The interfacial energy was measured on a freshly created lipid bilayer membrane 12–15 times. For each membrane, about 10 instrument readings of the lipid spherical cap diameter formed by the pressure difference applied on both sides were obtained. Measurements with preparation of the electrolyte solution were made 2–3 times in order to test the repeatability of these experiments.
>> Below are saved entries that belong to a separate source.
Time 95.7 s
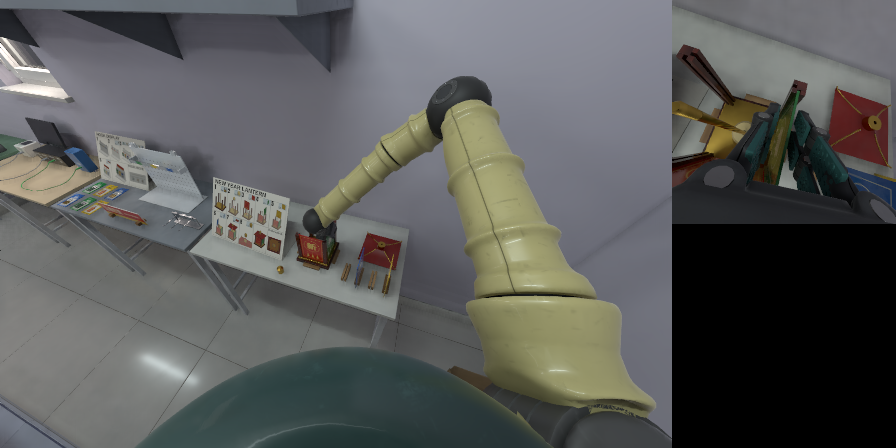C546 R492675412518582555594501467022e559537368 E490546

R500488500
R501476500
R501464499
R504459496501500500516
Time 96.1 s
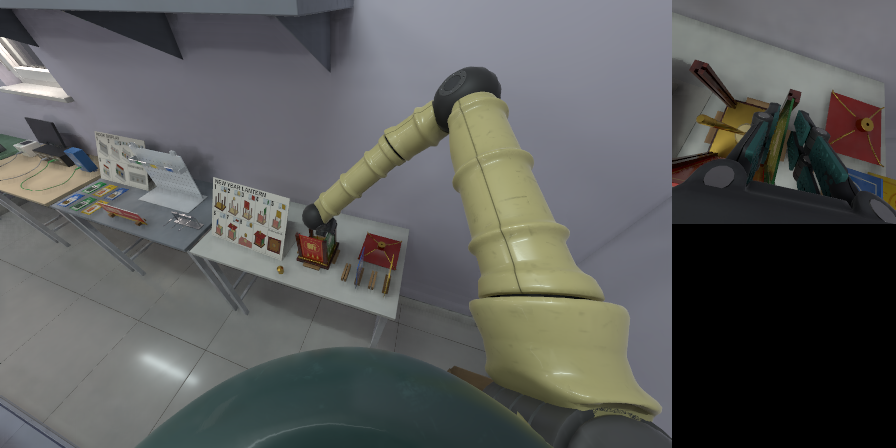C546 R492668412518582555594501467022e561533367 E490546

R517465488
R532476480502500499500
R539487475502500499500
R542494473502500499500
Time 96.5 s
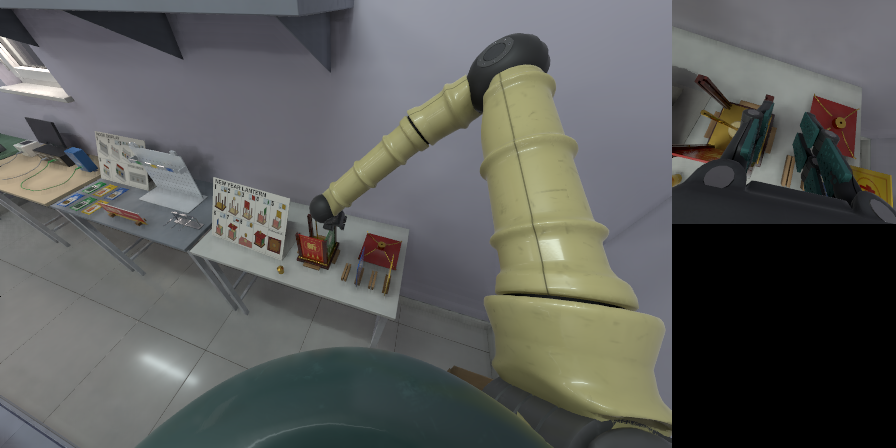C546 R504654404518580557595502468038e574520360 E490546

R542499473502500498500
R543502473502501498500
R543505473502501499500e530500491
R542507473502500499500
Phosphatidylcholine (PC, 99 %) and phosphatidylethanoloamine (PE, 99 %) and cholesterol (CH, 99 %) produced by Fluka were used. The solution used to form the model membrane contained 20 mg/ml of lipid in n-decane. The lipid was dissolved in chloroform to prevent oxidation; the solvent was evaporated in an atmosphere of argon, and the residue was dissolved in n-decane, which had been additionally purified by distillation, yielding ε = 1.99 (293.15 K).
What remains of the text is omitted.